One big accomplishment of her lab was to fabricate the electrodes for a lithium-ion battery using a mat of viruses coated with iron phosphate. Paper here – Fabricating Genetically Engineered High-Power Lithium Ion Batteries Using Multiple Virus Genes. Actual battery here:

The silver disk is the virus-built battery, and it’s powering an LED. Photo Donna Coveney. Click for story.
They adjusted the genes of the virus so that it would create a protein that could hold onto a carbon nanotube. The nanotubes are only 1 nm wide and 500 nm long, so nothing else can handle them except a scanning tunneling microscope. Here they make a billion viruses to pick up a billion tubes at a time. Then they dunk them in iron phosphate to actually form the electrode to grab the lithium ions, and the nanotubes make the overall material conductive. The whole process can be done with common materials at room temperature. They used the M13 bacteriophage virus, which is otherwise harmless.

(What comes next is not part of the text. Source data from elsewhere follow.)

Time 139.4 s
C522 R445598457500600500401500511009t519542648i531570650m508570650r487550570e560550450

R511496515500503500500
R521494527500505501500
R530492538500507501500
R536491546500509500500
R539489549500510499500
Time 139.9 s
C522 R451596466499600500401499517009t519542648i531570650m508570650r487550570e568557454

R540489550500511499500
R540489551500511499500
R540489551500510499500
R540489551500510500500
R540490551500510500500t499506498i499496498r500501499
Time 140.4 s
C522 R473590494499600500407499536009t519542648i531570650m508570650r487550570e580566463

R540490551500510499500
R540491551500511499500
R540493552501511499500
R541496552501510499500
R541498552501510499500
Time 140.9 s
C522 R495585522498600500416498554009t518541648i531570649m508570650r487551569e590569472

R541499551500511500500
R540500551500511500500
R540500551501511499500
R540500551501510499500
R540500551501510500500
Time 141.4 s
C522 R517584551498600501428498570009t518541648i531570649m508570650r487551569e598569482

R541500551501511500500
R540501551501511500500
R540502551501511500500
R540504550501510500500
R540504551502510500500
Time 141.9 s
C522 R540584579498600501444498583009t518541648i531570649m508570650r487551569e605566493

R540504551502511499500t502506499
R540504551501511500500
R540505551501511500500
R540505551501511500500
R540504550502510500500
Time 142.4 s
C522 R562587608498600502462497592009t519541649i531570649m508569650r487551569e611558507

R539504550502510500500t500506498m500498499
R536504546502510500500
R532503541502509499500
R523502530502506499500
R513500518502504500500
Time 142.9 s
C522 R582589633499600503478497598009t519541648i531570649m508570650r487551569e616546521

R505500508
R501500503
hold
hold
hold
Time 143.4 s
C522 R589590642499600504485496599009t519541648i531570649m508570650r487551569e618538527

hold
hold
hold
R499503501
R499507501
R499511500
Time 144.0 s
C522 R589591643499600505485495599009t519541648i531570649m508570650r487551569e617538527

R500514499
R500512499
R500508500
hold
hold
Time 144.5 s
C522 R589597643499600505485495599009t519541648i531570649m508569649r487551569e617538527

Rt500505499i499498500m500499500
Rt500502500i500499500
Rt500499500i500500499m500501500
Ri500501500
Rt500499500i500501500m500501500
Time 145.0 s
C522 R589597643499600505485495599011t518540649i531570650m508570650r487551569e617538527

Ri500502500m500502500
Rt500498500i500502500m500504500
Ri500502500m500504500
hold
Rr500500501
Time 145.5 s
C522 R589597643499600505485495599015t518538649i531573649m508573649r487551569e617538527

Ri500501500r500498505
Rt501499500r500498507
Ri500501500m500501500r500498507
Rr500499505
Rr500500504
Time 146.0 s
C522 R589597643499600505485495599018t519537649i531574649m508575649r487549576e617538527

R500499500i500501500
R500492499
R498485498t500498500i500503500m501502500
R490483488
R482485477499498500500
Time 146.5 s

What’s even wilder is that they can evolve these capabilities through un-natural selection. Give each virus a different genome and see if they attach to something on a substrate. If they don’t, wash them away, then repeat the process with the survivors. You can try billions of variations after a few cycles. They’re now trying this on particles of lead. The surface of a lead crystal has a certain pattern of charges that a protein could lock onto. Evolve those viruses in this hyper-accelerated way, and you have a way to remove lead from drinking water. Build a filter out of a mass of these viruses, and pour stuff through it. Make sure that the viruses themselves can be destroyed in another step!
Overall, what MIT is doing is creating a new field of engineering. To the usual set of electrical, chemical, mechanical, and civil engineering, they’re adding a new one: biological engineering. They call it Course 20. It’s now moving beyond medicine and into actual machine manufacture. People have used the bio-robots called yeast to make beer and soy sauce for millenia, but now we’ll build all sorts of other things with them. It’s just the sort of breakthrough that alumni are proud to see their alma mater working on.